Pre-commit is a powerful tool for executing a range of hooks prior to making commits to your Git history. This is useful because it means you can automatically run a range of linting tools on your code across an array of languages to ensure your code is up-to-scratch before you make the commit.
Photo by Neil Shephard.
Pre-commit is written in Python but that isn’t a limitation as it will lint YAML, JSON, C, JavaScript, Go, Rust, TOML, Terraform, Jupyter Notebooks, and so on. The list of supported hooks is vast.
For those unfamiliar with version control and Git in particular this will likely all sound alien. If you are new to the world of version control and Git I can highly recommend the Git & Github through GitKraken Client - From Zero to Hero! course offered by the Research Software Engineering at the University of Sheffield and developed by Alumni Anna Krystalli.
In computing a “hook” refers to something that is run prior to or in response to a requested action. In the context of the current discussion we are talking about hooks that relate to actions undertaken in Git version control and specifically actions that are run before a “commit” is made.

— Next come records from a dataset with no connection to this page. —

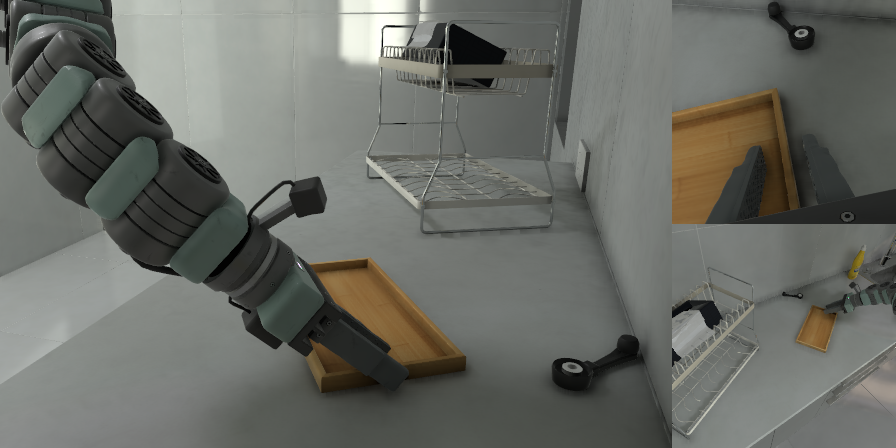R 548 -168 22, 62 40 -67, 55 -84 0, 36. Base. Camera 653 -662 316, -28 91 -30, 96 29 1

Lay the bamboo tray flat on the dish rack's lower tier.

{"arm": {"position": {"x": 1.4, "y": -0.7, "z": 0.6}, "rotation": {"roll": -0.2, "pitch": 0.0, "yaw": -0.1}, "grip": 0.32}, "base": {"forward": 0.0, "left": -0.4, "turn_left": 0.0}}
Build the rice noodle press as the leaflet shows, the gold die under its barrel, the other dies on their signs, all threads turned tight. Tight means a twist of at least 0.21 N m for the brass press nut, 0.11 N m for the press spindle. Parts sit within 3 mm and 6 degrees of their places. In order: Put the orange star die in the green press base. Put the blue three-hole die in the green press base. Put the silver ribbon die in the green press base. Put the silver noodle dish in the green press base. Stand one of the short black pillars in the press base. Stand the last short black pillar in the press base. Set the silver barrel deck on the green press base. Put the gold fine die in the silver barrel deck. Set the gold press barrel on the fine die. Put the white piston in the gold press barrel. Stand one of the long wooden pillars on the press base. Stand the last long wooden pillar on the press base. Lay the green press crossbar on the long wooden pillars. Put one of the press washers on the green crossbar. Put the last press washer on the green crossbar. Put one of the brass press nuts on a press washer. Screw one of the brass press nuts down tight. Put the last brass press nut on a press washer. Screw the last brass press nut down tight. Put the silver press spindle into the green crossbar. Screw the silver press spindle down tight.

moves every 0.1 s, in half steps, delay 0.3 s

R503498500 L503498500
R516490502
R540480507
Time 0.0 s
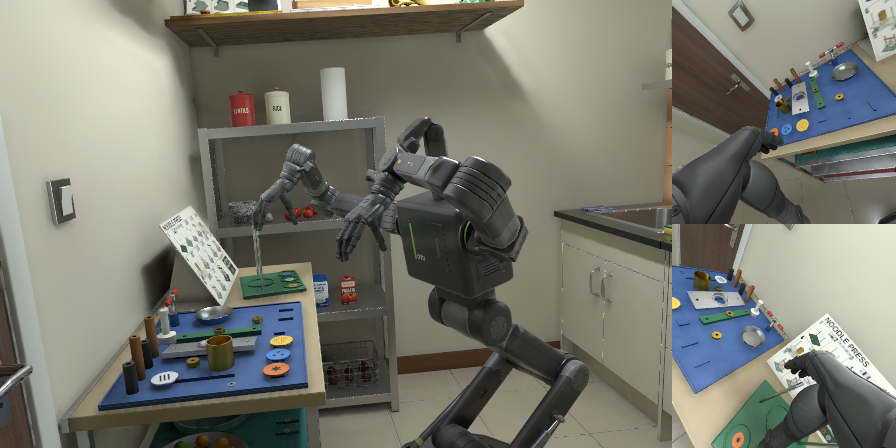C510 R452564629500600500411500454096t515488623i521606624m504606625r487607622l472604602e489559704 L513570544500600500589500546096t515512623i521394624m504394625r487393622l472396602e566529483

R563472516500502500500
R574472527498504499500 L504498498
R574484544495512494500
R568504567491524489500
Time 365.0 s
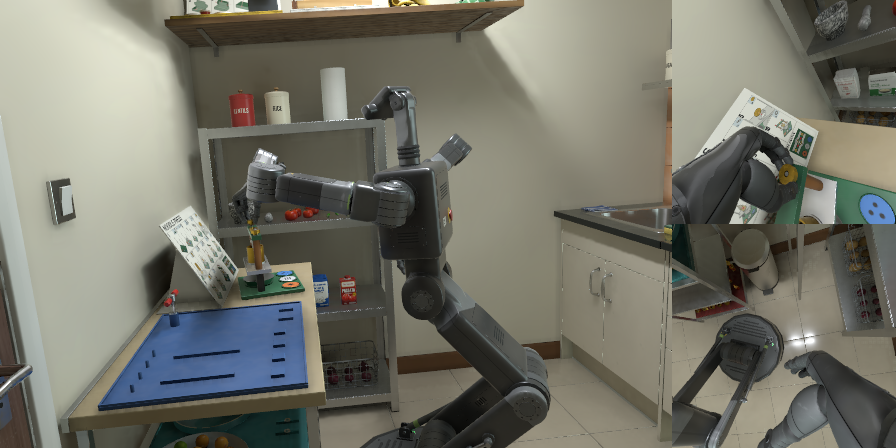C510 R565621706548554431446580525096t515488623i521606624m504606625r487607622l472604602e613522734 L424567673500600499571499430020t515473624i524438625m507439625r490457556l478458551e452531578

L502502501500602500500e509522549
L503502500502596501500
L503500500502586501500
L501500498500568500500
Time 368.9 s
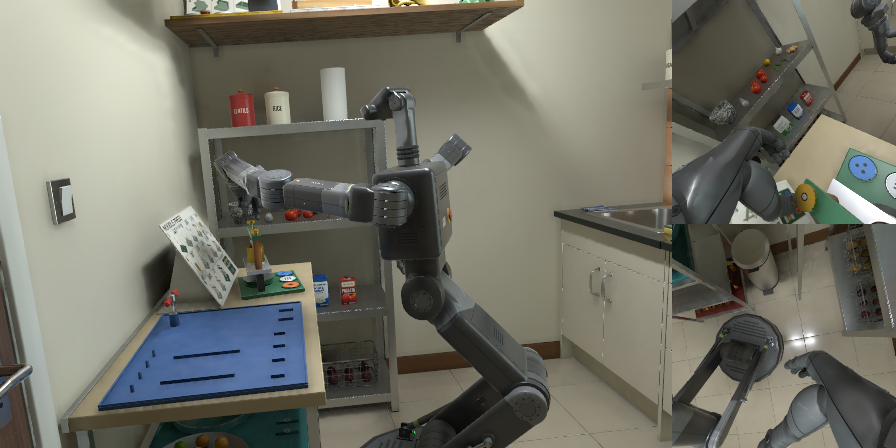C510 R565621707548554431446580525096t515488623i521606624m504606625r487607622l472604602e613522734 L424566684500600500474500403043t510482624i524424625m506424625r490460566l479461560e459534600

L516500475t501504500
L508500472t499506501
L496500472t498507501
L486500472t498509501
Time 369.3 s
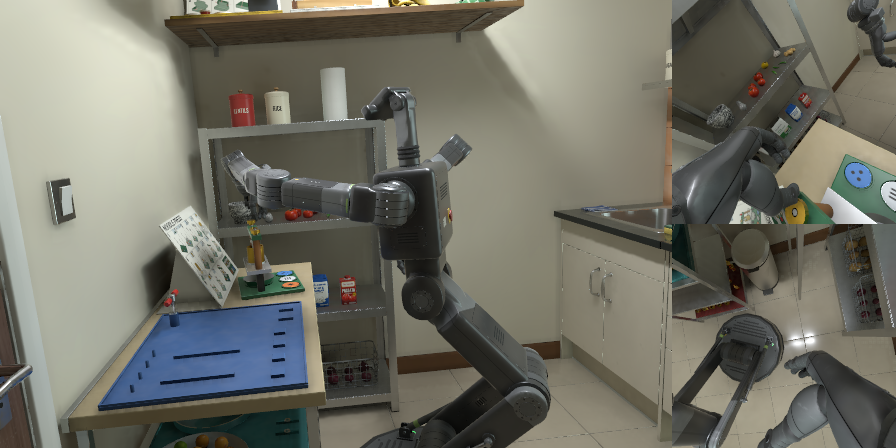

When you have initialised a directory to be under Git version control the settings and configuration are stored in the
.git/
sub-directory. There is the .git/config
file for the repositories configuration but also the .git/hooks/
directory that is populated with a host of *.sample
files with various different names that give you an in-road into
what different hooks you might want to run. Its worth spending a little time reading through these if you haven’t done
so yet as they provide useful examples of how various hooks work.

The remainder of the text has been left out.